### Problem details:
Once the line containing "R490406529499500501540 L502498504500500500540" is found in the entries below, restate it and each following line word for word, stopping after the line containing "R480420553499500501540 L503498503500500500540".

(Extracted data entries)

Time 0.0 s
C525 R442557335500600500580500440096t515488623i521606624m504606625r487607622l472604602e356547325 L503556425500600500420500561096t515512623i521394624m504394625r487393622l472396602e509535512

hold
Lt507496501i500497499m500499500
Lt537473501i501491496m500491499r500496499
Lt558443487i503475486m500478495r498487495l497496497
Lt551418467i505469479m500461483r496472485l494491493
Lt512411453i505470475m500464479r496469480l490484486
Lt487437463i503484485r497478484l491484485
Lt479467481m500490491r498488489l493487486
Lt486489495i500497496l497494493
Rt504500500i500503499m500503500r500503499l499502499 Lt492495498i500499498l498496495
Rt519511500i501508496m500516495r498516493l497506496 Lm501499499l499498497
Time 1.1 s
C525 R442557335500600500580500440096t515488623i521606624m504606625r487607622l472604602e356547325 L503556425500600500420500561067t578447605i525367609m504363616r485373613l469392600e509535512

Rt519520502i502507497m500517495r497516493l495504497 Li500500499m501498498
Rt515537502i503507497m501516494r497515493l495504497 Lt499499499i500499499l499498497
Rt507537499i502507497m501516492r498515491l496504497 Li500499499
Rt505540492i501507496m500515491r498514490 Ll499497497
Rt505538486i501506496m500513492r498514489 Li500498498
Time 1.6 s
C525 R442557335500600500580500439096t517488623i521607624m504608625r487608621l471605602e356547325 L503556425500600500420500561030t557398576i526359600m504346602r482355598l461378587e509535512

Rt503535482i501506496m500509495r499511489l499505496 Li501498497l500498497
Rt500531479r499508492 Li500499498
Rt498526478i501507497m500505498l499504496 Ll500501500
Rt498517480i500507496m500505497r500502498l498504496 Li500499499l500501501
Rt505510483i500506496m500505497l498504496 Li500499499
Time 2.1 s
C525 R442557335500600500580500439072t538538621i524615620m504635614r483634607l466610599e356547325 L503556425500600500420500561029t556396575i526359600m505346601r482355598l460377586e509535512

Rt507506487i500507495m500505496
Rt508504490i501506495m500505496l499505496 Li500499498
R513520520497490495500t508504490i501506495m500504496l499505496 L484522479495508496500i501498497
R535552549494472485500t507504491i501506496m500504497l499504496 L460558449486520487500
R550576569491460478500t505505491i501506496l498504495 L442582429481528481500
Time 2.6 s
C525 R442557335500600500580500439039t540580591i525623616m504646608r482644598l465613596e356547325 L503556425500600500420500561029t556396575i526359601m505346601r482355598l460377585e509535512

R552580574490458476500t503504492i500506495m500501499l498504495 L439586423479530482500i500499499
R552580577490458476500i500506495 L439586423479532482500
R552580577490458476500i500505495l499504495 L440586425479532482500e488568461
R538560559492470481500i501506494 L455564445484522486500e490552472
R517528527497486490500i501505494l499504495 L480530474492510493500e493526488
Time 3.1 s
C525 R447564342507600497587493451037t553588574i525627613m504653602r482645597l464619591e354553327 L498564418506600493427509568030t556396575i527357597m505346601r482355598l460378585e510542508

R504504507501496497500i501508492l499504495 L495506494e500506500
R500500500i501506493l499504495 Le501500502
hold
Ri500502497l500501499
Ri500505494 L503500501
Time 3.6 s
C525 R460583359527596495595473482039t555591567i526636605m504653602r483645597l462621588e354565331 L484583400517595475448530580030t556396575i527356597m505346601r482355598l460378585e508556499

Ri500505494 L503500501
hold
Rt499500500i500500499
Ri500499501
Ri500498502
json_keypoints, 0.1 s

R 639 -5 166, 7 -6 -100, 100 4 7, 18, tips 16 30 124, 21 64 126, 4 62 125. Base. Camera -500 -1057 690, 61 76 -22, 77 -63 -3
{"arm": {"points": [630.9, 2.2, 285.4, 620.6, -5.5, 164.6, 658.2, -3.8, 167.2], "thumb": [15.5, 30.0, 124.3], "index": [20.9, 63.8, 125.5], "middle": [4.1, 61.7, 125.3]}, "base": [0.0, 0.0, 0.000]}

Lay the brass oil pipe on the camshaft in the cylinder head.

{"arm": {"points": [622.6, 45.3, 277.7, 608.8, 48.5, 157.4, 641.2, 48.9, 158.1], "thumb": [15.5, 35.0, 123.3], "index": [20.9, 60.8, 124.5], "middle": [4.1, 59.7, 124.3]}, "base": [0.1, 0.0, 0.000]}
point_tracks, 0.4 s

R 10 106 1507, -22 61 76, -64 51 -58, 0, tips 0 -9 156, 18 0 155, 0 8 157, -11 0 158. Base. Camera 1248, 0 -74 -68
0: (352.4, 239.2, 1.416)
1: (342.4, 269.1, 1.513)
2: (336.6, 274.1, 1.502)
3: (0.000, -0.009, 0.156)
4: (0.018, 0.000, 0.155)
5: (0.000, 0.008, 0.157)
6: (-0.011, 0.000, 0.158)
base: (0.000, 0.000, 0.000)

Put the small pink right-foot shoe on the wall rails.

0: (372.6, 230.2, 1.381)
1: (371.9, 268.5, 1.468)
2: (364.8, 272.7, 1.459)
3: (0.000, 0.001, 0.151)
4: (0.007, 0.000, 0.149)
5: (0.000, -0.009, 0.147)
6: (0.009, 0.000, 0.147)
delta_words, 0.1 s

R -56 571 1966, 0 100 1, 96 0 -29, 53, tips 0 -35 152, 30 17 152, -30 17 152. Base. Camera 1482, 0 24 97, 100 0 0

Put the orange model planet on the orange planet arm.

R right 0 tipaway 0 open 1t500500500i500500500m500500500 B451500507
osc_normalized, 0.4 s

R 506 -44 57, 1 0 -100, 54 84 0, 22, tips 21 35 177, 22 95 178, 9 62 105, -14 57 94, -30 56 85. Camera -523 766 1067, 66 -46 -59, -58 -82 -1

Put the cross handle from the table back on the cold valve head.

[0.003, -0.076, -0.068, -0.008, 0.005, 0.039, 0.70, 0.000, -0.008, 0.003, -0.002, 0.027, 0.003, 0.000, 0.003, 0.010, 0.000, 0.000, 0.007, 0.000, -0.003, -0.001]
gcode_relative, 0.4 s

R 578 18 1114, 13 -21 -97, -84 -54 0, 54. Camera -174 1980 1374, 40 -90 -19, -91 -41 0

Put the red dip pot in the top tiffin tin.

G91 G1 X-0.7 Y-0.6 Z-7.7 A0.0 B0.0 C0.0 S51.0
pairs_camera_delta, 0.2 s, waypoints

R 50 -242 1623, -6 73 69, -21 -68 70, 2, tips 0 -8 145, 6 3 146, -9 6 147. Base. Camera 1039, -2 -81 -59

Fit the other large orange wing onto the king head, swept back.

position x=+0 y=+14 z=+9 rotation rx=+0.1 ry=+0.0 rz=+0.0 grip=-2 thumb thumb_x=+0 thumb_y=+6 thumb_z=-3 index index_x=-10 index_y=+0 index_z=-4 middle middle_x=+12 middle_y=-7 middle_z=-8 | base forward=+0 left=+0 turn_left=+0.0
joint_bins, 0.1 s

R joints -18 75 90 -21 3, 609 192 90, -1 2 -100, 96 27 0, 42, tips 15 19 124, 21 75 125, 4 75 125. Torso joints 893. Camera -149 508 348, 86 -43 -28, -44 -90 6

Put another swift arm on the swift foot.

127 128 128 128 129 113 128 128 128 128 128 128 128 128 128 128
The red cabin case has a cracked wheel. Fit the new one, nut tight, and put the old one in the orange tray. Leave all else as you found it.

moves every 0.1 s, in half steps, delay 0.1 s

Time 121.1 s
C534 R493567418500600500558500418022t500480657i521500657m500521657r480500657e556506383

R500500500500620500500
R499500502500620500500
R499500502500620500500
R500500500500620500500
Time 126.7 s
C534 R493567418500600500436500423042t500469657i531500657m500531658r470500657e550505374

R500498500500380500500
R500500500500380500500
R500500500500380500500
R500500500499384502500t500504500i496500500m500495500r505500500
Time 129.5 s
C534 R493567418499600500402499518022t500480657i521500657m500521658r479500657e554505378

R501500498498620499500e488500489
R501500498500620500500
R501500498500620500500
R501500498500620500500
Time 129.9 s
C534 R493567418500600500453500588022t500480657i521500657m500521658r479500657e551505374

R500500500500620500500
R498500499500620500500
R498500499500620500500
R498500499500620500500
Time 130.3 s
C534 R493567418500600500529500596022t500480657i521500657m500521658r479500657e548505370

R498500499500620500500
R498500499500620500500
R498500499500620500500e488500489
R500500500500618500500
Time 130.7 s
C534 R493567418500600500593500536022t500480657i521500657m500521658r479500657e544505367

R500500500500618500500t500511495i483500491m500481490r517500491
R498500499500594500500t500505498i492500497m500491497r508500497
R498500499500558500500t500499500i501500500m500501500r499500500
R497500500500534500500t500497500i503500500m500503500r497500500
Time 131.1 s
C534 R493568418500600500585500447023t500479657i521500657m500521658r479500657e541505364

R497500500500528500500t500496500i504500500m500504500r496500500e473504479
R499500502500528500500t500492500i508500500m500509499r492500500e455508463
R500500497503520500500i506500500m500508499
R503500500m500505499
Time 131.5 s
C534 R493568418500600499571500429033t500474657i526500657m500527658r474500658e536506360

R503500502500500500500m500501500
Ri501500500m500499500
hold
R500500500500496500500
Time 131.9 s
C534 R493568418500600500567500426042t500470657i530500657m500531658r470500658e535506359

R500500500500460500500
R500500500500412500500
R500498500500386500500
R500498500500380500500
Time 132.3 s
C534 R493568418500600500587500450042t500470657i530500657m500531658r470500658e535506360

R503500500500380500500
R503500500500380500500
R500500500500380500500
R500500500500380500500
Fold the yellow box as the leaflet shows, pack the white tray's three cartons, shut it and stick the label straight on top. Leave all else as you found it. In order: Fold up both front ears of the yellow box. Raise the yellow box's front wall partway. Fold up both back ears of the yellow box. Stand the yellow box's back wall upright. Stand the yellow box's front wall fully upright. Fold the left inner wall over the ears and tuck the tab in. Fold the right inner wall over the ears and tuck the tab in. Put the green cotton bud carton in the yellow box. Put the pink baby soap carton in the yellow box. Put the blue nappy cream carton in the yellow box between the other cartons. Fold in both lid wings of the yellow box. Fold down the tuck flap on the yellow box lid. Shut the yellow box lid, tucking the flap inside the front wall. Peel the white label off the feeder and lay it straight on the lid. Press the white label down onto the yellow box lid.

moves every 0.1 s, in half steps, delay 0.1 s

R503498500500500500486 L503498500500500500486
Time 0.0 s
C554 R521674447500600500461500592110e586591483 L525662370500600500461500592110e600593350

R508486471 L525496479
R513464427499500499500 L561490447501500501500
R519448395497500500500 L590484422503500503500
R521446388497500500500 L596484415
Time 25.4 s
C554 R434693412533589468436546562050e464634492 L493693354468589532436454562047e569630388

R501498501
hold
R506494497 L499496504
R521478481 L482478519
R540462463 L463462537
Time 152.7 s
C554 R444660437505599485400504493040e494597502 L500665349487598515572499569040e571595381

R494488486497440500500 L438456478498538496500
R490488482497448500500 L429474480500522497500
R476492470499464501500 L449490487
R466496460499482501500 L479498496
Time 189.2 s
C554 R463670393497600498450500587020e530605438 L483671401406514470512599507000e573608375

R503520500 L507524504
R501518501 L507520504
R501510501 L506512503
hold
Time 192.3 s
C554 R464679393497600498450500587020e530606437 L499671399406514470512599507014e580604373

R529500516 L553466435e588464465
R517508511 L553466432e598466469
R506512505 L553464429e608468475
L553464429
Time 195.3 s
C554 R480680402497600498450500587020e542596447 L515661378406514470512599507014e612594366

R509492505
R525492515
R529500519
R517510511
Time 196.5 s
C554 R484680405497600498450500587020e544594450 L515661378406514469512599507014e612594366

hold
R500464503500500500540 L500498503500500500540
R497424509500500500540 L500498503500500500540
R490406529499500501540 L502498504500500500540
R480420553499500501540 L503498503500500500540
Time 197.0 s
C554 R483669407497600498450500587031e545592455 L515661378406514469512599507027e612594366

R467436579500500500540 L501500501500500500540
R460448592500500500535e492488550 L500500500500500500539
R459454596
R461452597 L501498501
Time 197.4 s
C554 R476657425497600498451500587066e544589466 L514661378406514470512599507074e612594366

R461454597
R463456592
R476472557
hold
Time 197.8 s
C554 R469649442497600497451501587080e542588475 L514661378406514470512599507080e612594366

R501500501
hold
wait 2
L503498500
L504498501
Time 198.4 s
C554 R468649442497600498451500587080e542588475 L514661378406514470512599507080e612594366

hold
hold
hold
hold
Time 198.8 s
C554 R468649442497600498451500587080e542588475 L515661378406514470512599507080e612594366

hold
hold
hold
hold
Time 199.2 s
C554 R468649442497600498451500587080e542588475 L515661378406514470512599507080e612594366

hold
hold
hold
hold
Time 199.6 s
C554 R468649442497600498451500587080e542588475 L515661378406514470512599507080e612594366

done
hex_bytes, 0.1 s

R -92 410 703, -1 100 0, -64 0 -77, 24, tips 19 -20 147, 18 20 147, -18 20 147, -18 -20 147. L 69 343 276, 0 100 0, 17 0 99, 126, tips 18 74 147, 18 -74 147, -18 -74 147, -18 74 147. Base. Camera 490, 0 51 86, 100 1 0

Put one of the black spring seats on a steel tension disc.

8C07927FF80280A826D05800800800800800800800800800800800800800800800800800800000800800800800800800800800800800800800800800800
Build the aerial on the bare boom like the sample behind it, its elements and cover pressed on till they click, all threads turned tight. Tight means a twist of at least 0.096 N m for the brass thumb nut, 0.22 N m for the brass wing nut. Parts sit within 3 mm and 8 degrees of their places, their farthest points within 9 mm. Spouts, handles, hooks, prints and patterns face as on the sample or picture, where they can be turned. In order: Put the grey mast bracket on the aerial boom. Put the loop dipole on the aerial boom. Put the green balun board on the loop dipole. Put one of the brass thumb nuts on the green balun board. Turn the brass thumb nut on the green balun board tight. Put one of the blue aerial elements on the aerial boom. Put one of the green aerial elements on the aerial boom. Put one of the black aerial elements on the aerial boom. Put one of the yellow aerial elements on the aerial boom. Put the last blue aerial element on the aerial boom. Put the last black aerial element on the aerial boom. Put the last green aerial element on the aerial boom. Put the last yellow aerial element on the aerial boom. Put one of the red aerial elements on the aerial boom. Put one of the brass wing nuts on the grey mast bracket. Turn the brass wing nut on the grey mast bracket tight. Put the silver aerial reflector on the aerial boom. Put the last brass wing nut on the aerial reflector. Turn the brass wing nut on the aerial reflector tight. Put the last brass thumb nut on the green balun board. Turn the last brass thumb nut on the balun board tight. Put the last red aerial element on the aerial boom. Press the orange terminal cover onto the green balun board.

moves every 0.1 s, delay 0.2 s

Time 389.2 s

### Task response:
R490406529499500501540 L502498504500500500540
R480420553499500501540 L503498503500500500540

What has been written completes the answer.